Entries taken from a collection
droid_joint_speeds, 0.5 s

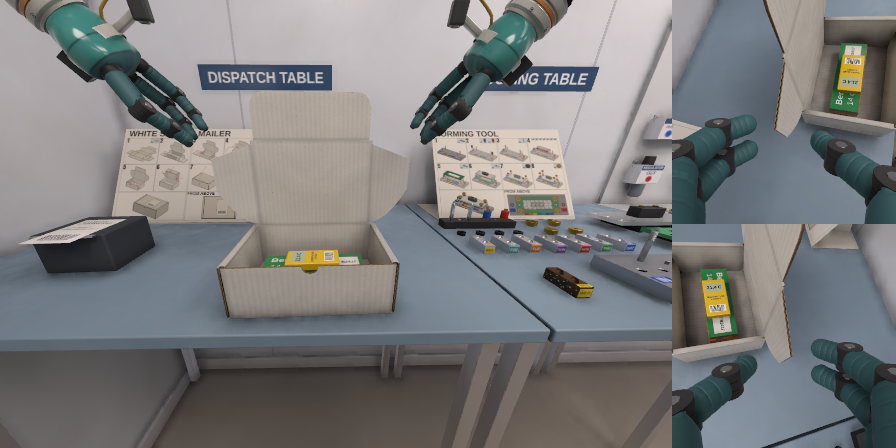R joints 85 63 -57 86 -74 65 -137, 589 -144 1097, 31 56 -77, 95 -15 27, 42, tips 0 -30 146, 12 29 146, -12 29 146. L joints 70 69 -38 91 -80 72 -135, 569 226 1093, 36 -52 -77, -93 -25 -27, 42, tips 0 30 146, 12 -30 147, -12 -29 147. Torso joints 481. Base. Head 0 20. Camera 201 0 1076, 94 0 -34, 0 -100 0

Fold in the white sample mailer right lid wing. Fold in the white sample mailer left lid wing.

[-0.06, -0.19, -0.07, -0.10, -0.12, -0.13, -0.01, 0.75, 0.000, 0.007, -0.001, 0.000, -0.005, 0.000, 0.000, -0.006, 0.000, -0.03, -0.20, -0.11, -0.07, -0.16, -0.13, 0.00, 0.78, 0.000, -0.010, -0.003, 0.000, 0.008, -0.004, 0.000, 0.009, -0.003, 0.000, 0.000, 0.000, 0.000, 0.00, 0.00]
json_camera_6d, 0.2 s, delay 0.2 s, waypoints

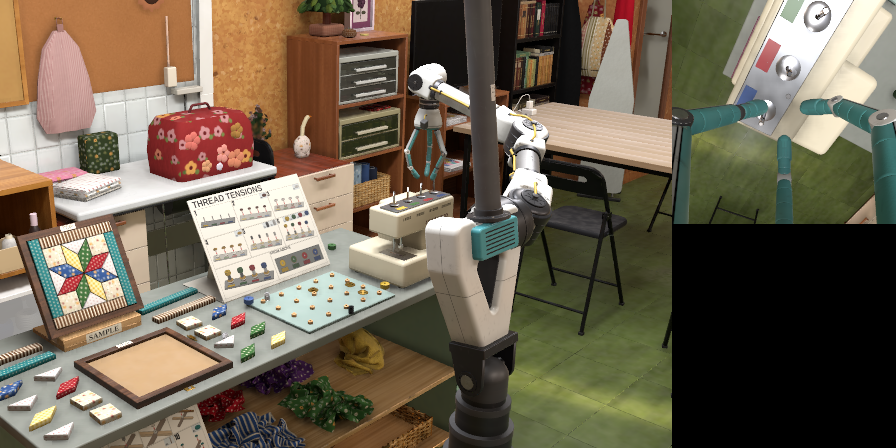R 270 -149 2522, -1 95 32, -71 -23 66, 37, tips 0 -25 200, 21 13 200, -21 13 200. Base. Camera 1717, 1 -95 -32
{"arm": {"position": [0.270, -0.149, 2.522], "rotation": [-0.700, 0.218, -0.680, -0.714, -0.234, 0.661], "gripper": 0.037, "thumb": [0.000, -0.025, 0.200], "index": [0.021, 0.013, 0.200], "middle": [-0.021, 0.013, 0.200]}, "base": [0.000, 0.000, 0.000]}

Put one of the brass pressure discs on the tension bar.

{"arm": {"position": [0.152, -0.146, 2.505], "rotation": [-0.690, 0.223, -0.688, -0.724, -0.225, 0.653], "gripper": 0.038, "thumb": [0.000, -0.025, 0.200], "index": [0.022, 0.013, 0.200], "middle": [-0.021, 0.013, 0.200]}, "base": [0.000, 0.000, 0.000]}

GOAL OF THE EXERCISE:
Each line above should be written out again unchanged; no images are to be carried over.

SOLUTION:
droid_joint_speeds, 0.5 s

R joints 85 63 -57 86 -74 65 -137, 589 -144 1097, 31 56 -77, 95 -15 27, 42, tips 0 -30 146, 12 29 146, -12 29 146. L joints 70 69 -38 91 -80 72 -135, 569 226 1093, 36 -52 -77, -93 -25 -27, 42, tips 0 30 146, 12 -30 147, -12 -29 147. Torso joints 481. Base. Head 0 20. Camera 201 0 1076, 94 0 -34, 0 -100 0

Fold in the white sample mailer right lid wing. Fold in the white sample mailer left lid wing.

[-0.06, -0.19, -0.07, -0.10, -0.12, -0.13, -0.01, 0.75, 0.000, 0.007, -0.001, 0.000, -0.005, 0.000, 0.000, -0.006, 0.000, -0.03, -0.20, -0.11, -0.07, -0.16, -0.13, 0.00, 0.78, 0.000, -0.010, -0.003, 0.000, 0.008, -0.004, 0.000, 0.009, -0.003, 0.000, 0.000, 0.000, 0.000, 0.00, 0.00]
json_camera_6d, 0.2 s, delay 0.2 s, waypoints

R 270 -149 2522, -1 95 32, -71 -23 66, 37, tips 0 -25 200, 21 13 200, -21 13 200. Base. Camera 1717, 1 -95 -32
{"arm": {"position": [0.270, -0.149, 2.522], "rotation": [-0.700, 0.218, -0.680, -0.714, -0.234, 0.661], "gripper": 0.037, "thumb": [0.000, -0.025, 0.200], "index": [0.021, 0.013, 0.200], "middle": [-0.021, 0.013, 0.200]}, "base": [0.000, 0.000, 0.000]}

Put one of the brass pressure discs on the tension bar.

{"arm": {"position": [0.152, -0.146, 2.505], "rotation": [-0.690, 0.223, -0.688, -0.724, -0.225, 0.653], "gripper": 0.038, "thumb": [0.000, -0.025, 0.200], "index": [0.022, 0.013, 0.200], "middle": [-0.021, 0.013, 0.200]}, "base": [0.000, 0.000, 0.000]}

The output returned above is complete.